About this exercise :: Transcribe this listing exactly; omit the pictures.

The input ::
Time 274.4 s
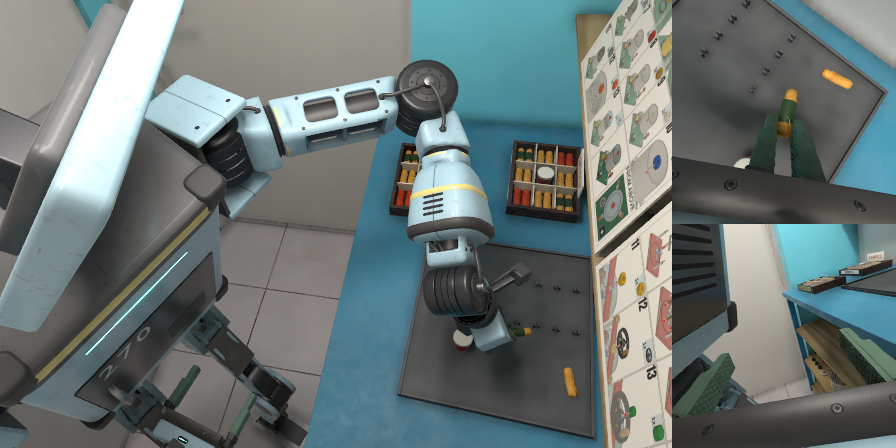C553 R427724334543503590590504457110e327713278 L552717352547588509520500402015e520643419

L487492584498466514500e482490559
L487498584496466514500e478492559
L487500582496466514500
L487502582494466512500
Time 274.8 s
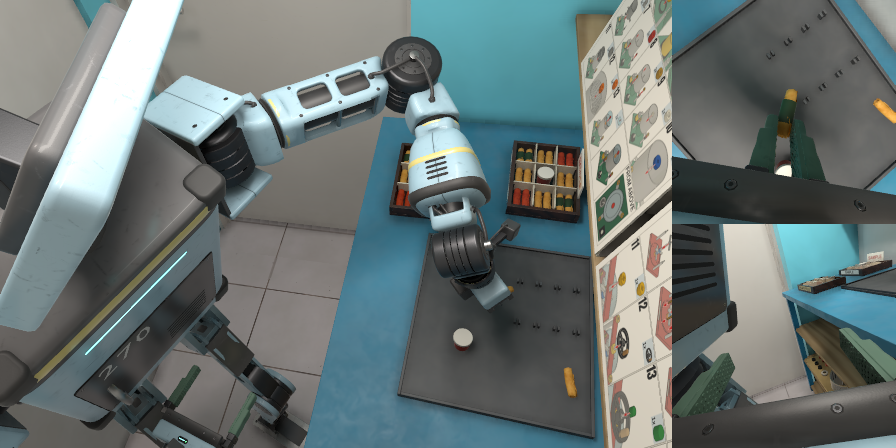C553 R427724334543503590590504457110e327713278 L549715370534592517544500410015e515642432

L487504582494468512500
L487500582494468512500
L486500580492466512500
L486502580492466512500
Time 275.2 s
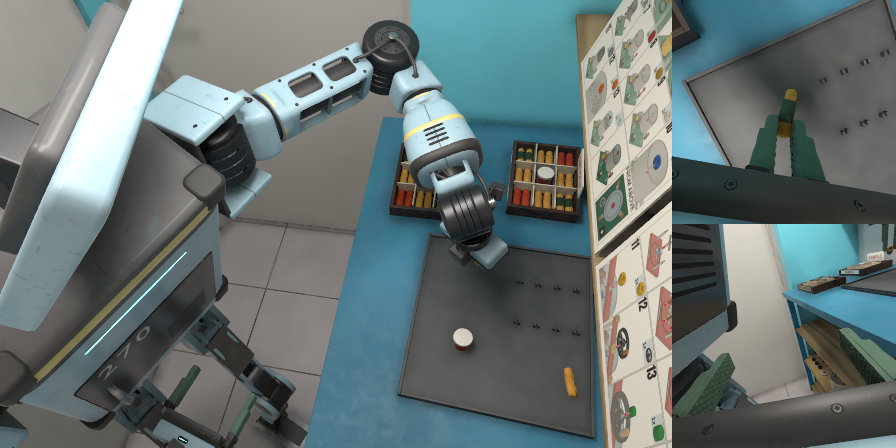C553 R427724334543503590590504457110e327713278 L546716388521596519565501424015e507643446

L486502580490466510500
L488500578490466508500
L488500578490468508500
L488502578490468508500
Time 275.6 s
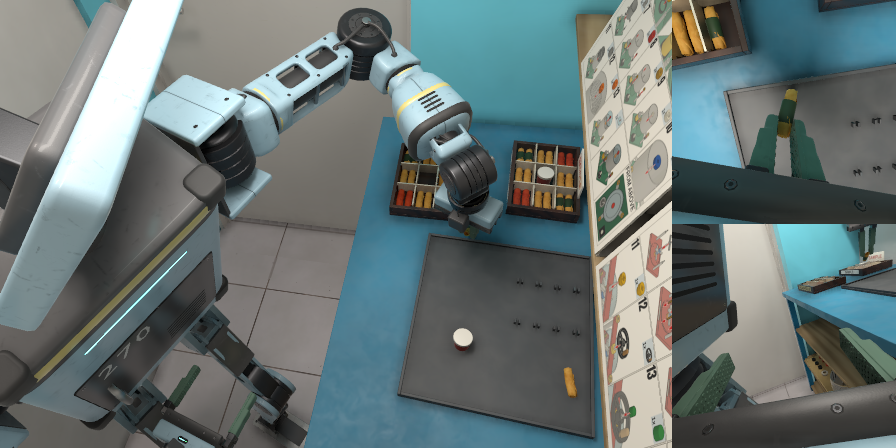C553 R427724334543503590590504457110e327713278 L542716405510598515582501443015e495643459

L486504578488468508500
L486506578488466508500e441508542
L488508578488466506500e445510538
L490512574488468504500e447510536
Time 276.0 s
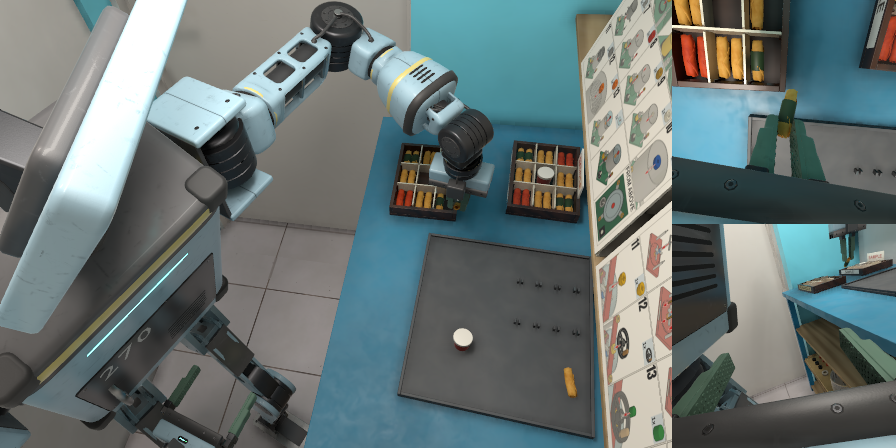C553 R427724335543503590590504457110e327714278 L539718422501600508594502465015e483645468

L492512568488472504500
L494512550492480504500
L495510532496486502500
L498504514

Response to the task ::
Time 274.4 s
C553 R427724334543503590590504457110e327713278 L552717352547588509520500402015e520643419

L487492584498466514500e482490559
L487498584496466514500e478492559
L487500582496466514500
L487502582494466512500
Time 274.8 s
C553 R427724334543503590590504457110e327713278 L549715370534592517544500410015e515642432

L487504582494468512500
L487500582494468512500
L486500580492466512500
L486502580492466512500
Time 275.2 s
C553 R427724334543503590590504457110e327713278 L546716388521596519565501424015e507643446

L486502580490466510500
L488500578490466508500
L488500578490468508500
L488502578490468508500
Time 275.6 s
C553 R427724334543503590590504457110e327713278 L542716405510598515582501443015e495643459

L486504578488468508500
L486506578488466508500e441508542
L488508578488466506500e445510538
L490512574488468504500e447510536
Time 276.0 s
C553 R427724335543503590590504457110e327714278 L539718422501600508594502465015e483645468

L492512568488472504500
L494512550492480504500
L495510532496486502500
L498504514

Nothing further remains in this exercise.